Having moved around to the side of Carol's desk, Kincaid discovered that what he had thought to be a dress was actually a thigh-length tunic, beneath which she wore skintight, black, stretch trousers, and high-heeled sandals. Following his appreciative gaze, she laughed. "Dressed courtesy of my teenage daughter, who can't stand for her old mum to go out looking like a frump." Then sobering, she said, "Truthfully, I think Mr. Rawlinson intended from the beginning to groom me as Jasmine's successor. She must have made it as clear to him as she did everyone else that she didn't intend to stay in this poky town any longer than she had to. Jasmine was ferociously ambitious, Mr. Kincaid. What became of her? Is she a great success? I could never see her as housewife and kids material."

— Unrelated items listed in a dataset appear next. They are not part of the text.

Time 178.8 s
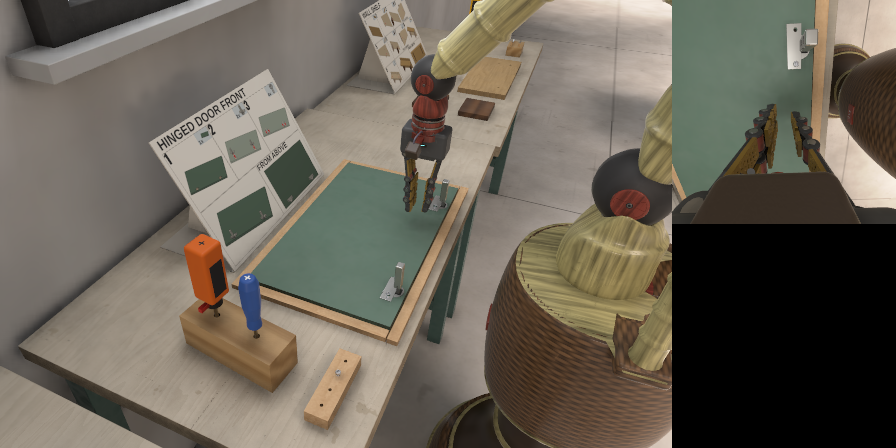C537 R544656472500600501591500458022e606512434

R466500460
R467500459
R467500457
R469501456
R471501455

"No, she never married. And she did quite well for herself. She was supervisor in a borough planning office."

"Was?" Carol White asked quietly. "Then she's-"

"She had cancer."

"Oh. I'm sorry." Her eyes filled with tears and she shook her head. "God, how silly of me. It's not even as though we were great friends, haven't thought of her in years-it's just that whenever I hear of someone I knew growing up dying, it gets me right here." She thumped her chest with a fist, then reached in her desk drawer for a box of tissues and blew her nose. "A reminder of my own mortality, I guess. If it can happen to them, it can happen to you."

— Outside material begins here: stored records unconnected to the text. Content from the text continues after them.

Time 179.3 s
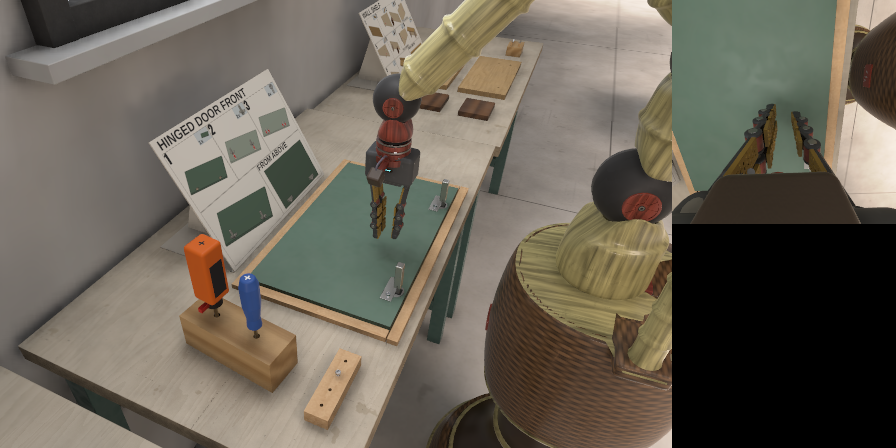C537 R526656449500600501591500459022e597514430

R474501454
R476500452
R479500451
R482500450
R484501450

"I know exactly what you mean," Kincaid said, thinking of his own reaction, not only to the deaths of those he knew, but to the deaths of strangers-that aching sense of loss he never quite managed to control.

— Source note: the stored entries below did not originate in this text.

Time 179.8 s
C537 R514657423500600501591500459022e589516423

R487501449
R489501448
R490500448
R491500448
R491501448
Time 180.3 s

"But I don't understand." Giving her eyes one last wipe, Carol threw the tissues in the wastebin beneath her desk and collected herself. "Why are you asking about Jasmine?"

Kincaid gave her an answer even more brief than the one he'd given Alice Finney, but she nodded, apparently satisfied. Years of working in a solicitor's office would have taught her to be discreet.

"You said you weren't particularly close friends?"